[DIGITAL Business Africa] – En marge de la 14ᵉ conférence ministérielle de l’OMC (MC14), un événement de haut niveau coorganisé avec le Centre du commerce international (CCI) a mis en lumière les avancées concrètes du Fonds WEIDE. La Directrice générale de l’OMC, Ngozi Okonjo-Iweala, y a réaffirmé sa volonté de passer des paroles aux actes en mobilisant le levier numérique pour l’autonomisation économique des femmes.
Deux ans après son lancement symbolique à Abou Dhabi, le fonds « Women Exporters in the Digital Economy » (WEIDE) passe à la vitesse supérieure. Ce 25 mars 2026, lors de son allocution d’ouverture marquant un tournant décisif, la Directrice générale de l’Organisation mondiale du commerce (OMC), Ngozi Okonjo-Iweala, a dressé un bilan opérationnel prometteur de cette initiative dédiée aux femmes entrepreneures opérant dans l’économie numérique.
De l’ambition à la concrétisation budgétaire
Le ton était pragmatique et résolument tourné vers les résultats. Rappelant son impatience passée face aux longs débats stériles, Ngozi Okonjo-Iweala a martelé :
« Aujourd’hui, je suis fière de dire : nous ne nous contentons plus de parler, nous agissons. Vous vous souvenez, j’avais dit que j’en avais assez des discours. Il est temps de passer à l’action. »
La preuve par les chiffres : le fonds WEIDE est désormais opérationnel. Ce mois-ci marque le premier versement de subventions, pour un montant total de 1,7 million de dollars. Actuellement, près de 300 femmes entrepreneures bénéficient déjà de ce soutien, combinant assistance technique ciblée et aide financière directe.
Cette phase opérationnelle fait suite à une sélection rigoureuse. Quatre organismes de soutien aux entreprises (OSE) ont été retenus via un modèle compétitif par pays, représentant la Jordanie, la Mongolie, la République dominicaine et, notablement pour le continent, le Nigéria.
Le numérique, catalyseur face au déficit de financement
L’engouement pour le programme révèle un besoin critique. Avec plus de 69 000 candidatures reçues, l’OMC et le CCI (dirigé par Pamela Coke Hamilton, saluée comme un partenaire clé) prennent la mesure du défi. Pour la DG de l’OMC, cette demande massive prouve que
« L’ambition est bien présente » et que les femmes sont prêtes, pourvu qu’elles reçoivent le soutien adéquat.
L’enjeu est crucial, car l’accès au capital reste le principal goulot d’étranglement. Ngozi Okonjo-Iweala a rappelé une réalité économique alarmante :
« À l’échelle mondiale, les entreprises dirigées par des femmes font face à un déficit de crédit estimé à 300 milliards de dollars dans l’économie formelle. Il ne s’agit pas seulement d’une contrainte, mais d’une occasion manquée de croissance mondiale. »

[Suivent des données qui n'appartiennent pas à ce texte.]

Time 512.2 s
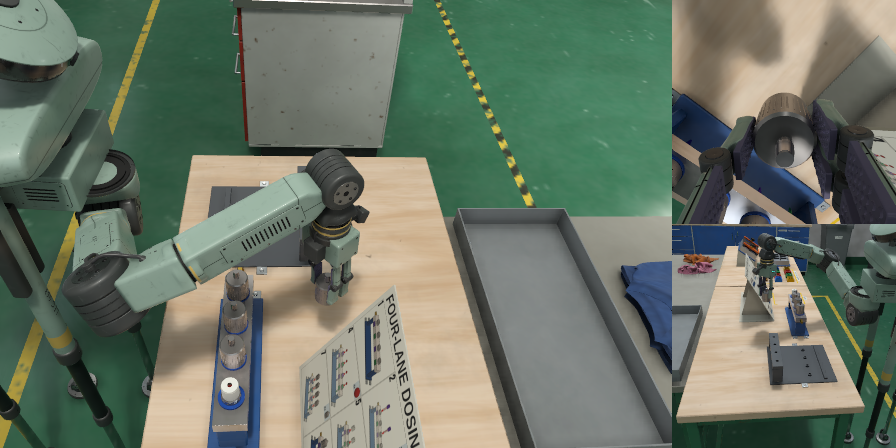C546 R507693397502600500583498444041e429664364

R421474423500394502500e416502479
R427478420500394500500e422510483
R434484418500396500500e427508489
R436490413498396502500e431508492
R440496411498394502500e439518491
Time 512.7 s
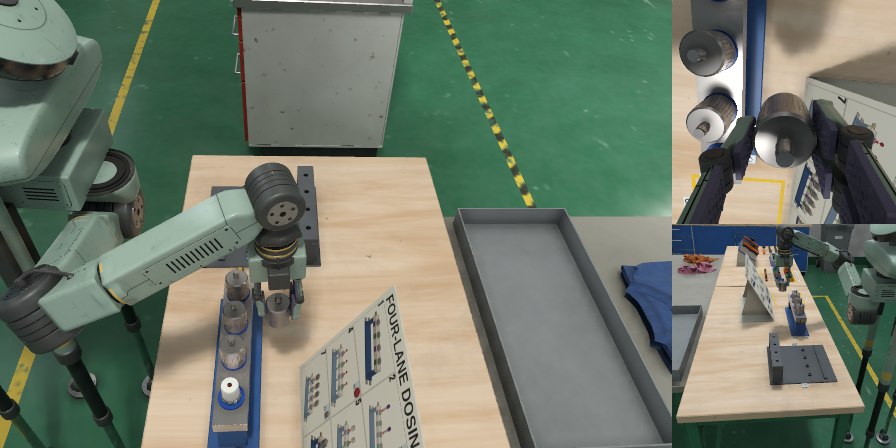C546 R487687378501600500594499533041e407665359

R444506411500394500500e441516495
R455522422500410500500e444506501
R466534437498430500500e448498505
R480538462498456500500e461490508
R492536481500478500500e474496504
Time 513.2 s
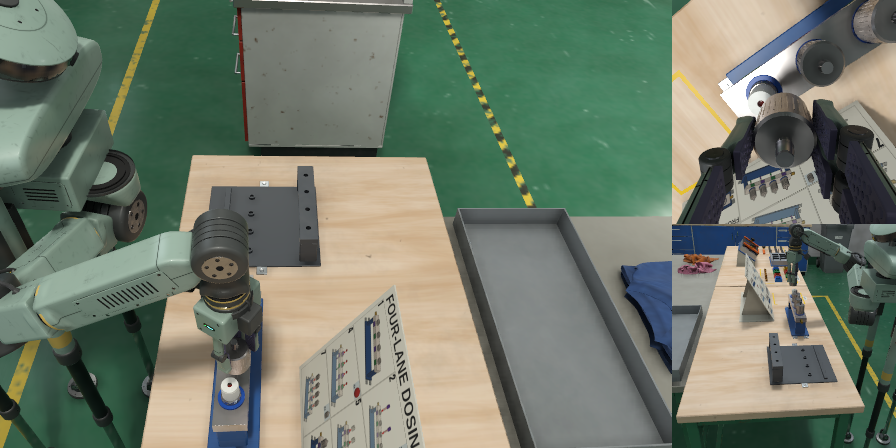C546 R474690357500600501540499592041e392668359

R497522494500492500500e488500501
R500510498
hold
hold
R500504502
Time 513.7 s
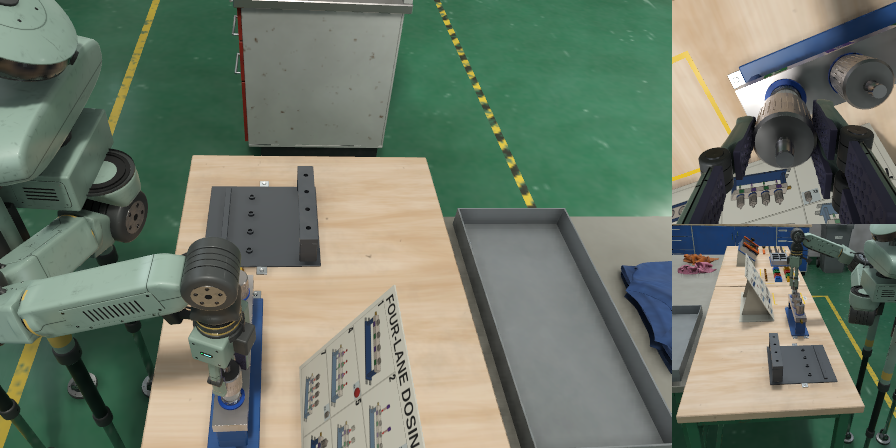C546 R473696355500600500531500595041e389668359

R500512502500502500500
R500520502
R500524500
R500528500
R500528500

Dans ce contexte, le commerce numérique apparaît non seulement comme le segment le plus dynamique (avec une croissance de 10 % du commerce des services numériques en 2025), mais aussi comme un puissant levier d’inclusion. Il permet de réduire les barrières à l’entrée et de connecter directement les entrepreneures aux marchés mondiaux.
Objectif 2028 : tripler l’impact et réformer les politiques
Loin de se satisfaire de ces premiers succès, la dirigeante de l’OMC a fixé un cap ambitieux pour les deux années à venir : tripler le nombre de bénéficiaires pour atteindre au moins 1 000 femmes entrepreneures.

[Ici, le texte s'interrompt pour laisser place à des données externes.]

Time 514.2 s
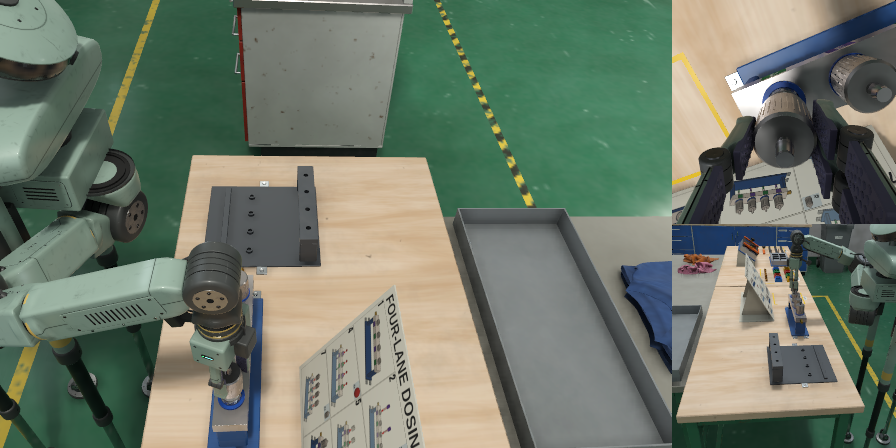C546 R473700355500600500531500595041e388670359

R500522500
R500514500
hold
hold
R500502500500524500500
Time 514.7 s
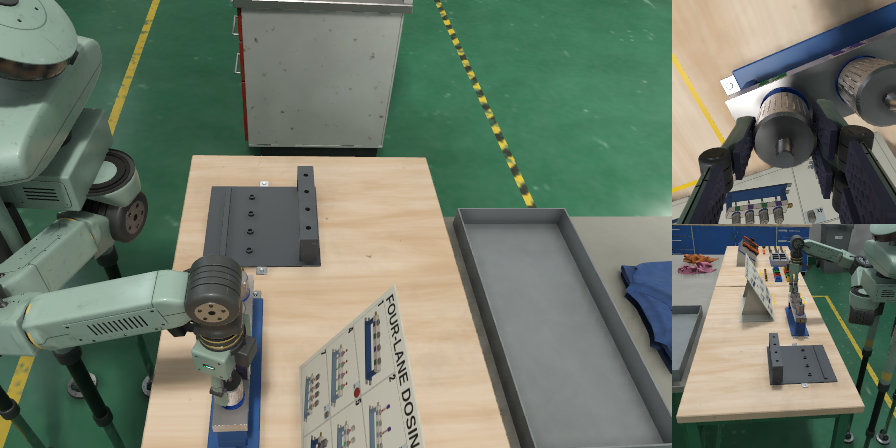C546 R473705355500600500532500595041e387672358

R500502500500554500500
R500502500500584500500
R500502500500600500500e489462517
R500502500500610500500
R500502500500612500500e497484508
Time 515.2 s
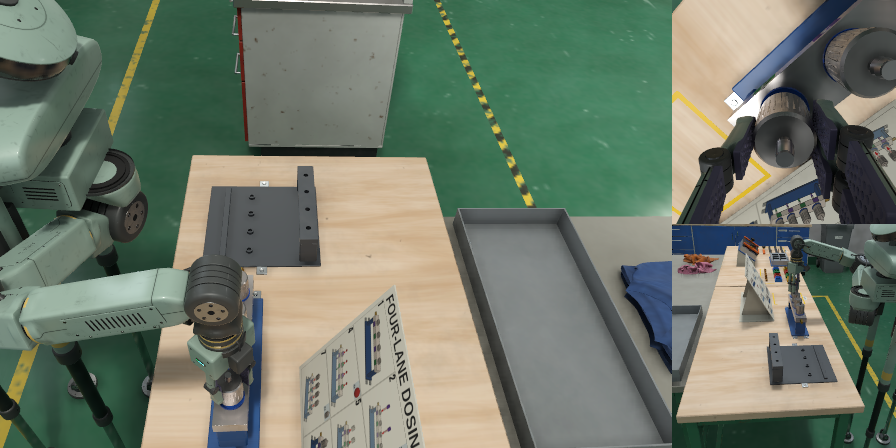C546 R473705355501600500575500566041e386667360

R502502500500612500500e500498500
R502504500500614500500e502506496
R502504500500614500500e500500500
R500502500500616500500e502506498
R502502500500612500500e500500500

Pour y parvenir, la stratégie ne se limite pas aux programmes d’aide, mais vise également le niveau structurel et politique. Ngozi Okonjo-Iweala plaide pour une intégration systémique du genre dans l’architecture du commerce mondial.
« Je souhaite voir davantage d’accords commerciaux intégrant la dimension de genre – des accords qui reconnaissent les obstacles auxquels les femmes sont confrontées, qui promeuvent l’inclusion et qui luttent activement contre la discrimination. Car l’inclusion ne peut être une simple réflexion après coup ; elle doit être intégrée au système. »
Soutenue par des partenaires stratégiques tels que les Émirats arabes unis, le Qatar, le Royaume de Bahreïn et la FIFA, l’OMC, via son groupe de travail informel sur le commerce et l’égalité des sexes, s’attelle désormais à transformer l’essai. L’objectif final, comme l’a conclu la Directrice générale, n’est plus seulement d’inclure les femmes dans le commerce existant, mais bien de « repenser le commerce afin qu’il leur soit bénéfique ».